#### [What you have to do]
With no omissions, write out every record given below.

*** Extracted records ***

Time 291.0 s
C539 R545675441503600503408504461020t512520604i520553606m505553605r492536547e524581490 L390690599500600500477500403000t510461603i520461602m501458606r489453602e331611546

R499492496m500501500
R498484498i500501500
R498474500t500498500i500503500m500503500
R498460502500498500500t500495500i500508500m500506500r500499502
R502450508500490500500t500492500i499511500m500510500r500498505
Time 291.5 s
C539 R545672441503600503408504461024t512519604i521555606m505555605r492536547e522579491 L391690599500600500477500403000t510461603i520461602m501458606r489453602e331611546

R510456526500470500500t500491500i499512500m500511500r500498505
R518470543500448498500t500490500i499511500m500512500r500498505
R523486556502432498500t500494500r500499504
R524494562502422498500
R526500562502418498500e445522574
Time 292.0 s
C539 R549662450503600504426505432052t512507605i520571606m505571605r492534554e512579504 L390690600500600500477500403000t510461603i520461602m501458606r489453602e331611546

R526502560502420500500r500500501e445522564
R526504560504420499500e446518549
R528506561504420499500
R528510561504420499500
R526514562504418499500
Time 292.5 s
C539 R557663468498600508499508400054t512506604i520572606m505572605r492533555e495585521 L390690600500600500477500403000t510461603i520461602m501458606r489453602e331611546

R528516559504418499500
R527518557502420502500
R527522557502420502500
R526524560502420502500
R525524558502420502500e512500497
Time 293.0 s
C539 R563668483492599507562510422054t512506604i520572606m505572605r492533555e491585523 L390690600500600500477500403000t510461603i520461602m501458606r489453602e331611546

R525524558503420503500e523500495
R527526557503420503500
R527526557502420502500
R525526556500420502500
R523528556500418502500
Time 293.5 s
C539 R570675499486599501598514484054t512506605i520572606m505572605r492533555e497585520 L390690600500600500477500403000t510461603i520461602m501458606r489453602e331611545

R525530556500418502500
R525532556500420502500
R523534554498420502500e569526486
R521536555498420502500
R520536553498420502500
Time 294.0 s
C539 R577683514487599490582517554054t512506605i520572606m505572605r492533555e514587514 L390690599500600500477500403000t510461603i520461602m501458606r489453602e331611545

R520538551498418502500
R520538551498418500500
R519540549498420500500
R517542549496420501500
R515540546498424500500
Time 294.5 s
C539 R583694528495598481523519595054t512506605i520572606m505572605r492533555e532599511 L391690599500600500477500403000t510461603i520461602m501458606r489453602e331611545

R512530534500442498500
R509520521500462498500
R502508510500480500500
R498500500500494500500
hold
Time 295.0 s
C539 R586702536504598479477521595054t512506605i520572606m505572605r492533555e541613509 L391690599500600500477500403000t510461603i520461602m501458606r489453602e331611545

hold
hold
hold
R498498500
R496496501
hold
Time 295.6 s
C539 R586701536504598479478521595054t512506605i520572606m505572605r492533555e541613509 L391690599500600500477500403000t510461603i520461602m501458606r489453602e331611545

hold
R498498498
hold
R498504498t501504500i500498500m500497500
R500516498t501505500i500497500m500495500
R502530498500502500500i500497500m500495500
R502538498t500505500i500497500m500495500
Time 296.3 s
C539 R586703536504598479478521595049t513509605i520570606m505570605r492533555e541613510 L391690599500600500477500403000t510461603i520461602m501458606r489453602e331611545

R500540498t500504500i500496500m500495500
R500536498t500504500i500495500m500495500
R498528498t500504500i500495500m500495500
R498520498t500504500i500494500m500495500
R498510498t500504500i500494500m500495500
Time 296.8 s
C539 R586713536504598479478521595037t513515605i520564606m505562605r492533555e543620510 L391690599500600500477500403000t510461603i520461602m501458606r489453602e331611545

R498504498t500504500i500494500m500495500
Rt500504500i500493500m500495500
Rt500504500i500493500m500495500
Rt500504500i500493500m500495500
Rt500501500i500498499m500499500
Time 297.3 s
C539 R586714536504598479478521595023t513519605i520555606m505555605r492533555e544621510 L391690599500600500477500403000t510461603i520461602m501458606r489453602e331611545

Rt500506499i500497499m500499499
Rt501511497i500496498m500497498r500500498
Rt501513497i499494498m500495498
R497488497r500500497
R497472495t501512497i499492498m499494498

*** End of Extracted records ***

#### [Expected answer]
Time 291.0 s
C539 R545675441503600503408504461020t512520604i520553606m505553605r492536547e524581490 L390690599500600500477500403000t510461603i520461602m501458606r489453602e331611546

R499492496m500501500
R498484498i500501500
R498474500t500498500i500503500m500503500
R498460502500498500500t500495500i500508500m500506500r500499502
R502450508500490500500t500492500i499511500m500510500r500498505
Time 291.5 s
C539 R545672441503600503408504461024t512519604i521555606m505555605r492536547e522579491 L391690599500600500477500403000t510461603i520461602m501458606r489453602e331611546

R510456526500470500500t500491500i499512500m500511500r500498505
R518470543500448498500t500490500i499511500m500512500r500498505
R523486556502432498500t500494500r500499504
R524494562502422498500
R526500562502418498500e445522574
Time 292.0 s
C539 R549662450503600504426505432052t512507605i520571606m505571605r492534554e512579504 L390690600500600500477500403000t510461603i520461602m501458606r489453602e331611546

R526502560502420500500r500500501e445522564
R526504560504420499500e446518549
R528506561504420499500
R528510561504420499500
R526514562504418499500
Time 292.5 s
C539 R557663468498600508499508400054t512506604i520572606m505572605r492533555e495585521 L390690600500600500477500403000t510461603i520461602m501458606r489453602e331611546

R528516559504418499500
R527518557502420502500
R527522557502420502500
R526524560502420502500
R525524558502420502500e512500497
Time 293.0 s
C539 R563668483492599507562510422054t512506604i520572606m505572605r492533555e491585523 L390690600500600500477500403000t510461603i520461602m501458606r489453602e331611546

R525524558503420503500e523500495
R527526557503420503500
R527526557502420502500
R525526556500420502500
R523528556500418502500
Time 293.5 s
C539 R570675499486599501598514484054t512506605i520572606m505572605r492533555e497585520 L390690600500600500477500403000t510461603i520461602m501458606r489453602e331611545

R525530556500418502500
R525532556500420502500
R523534554498420502500e569526486
R521536555498420502500
R520536553498420502500
Time 294.0 s
C539 R577683514487599490582517554054t512506605i520572606m505572605r492533555e514587514 L390690599500600500477500403000t510461603i520461602m501458606r489453602e331611545

R520538551498418502500
R520538551498418500500
R519540549498420500500
R517542549496420501500
R515540546498424500500
Time 294.5 s
C539 R583694528495598481523519595054t512506605i520572606m505572605r492533555e532599511 L391690599500600500477500403000t510461603i520461602m501458606r489453602e331611545

R512530534500442498500
R509520521500462498500
R502508510500480500500
R498500500500494500500
hold
Time 295.0 s
C539 R586702536504598479477521595054t512506605i520572606m505572605r492533555e541613509 L391690599500600500477500403000t510461603i520461602m501458606r489453602e331611545

hold
hold
hold
R498498500
R496496501
hold
Time 295.6 s
C539 R586701536504598479478521595054t512506605i520572606m505572605r492533555e541613509 L391690599500600500477500403000t510461603i520461602m501458606r489453602e331611545

hold
R498498498
hold
R498504498t501504500i500498500m500497500
R500516498t501505500i500497500m500495500
R502530498500502500500i500497500m500495500
R502538498t500505500i500497500m500495500
Time 296.3 s
C539 R586703536504598479478521595049t513509605i520570606m505570605r492533555e541613510 L391690599500600500477500403000t510461603i520461602m501458606r489453602e331611545

R500540498t500504500i500496500m500495500
R500536498t500504500i500495500m500495500
R498528498t500504500i500495500m500495500
R498520498t500504500i500494500m500495500
R498510498t500504500i500494500m500495500
Time 296.8 s
C539 R586713536504598479478521595037t513515605i520564606m505562605r492533555e543620510 L391690599500600500477500403000t510461603i520461602m501458606r489453602e331611545

R498504498t500504500i500494500m500495500
Rt500504500i500493500m500495500
Rt500504500i500493500m500495500
Rt500504500i500493500m500495500
Rt500501500i500498499m500499500
Time 297.3 s
C539 R586714536504598479478521595023t513519605i520555606m505555605r492533555e544621510 L391690599500600500477500403000t510461603i520461602m501458606r489453602e331611545

Rt500506499i500497499m500499499
Rt501511497i500496498m500497498r500500498
Rt501513497i499494498m500495498
R497488497r500500497
R497472495t501512497i499492498m499494498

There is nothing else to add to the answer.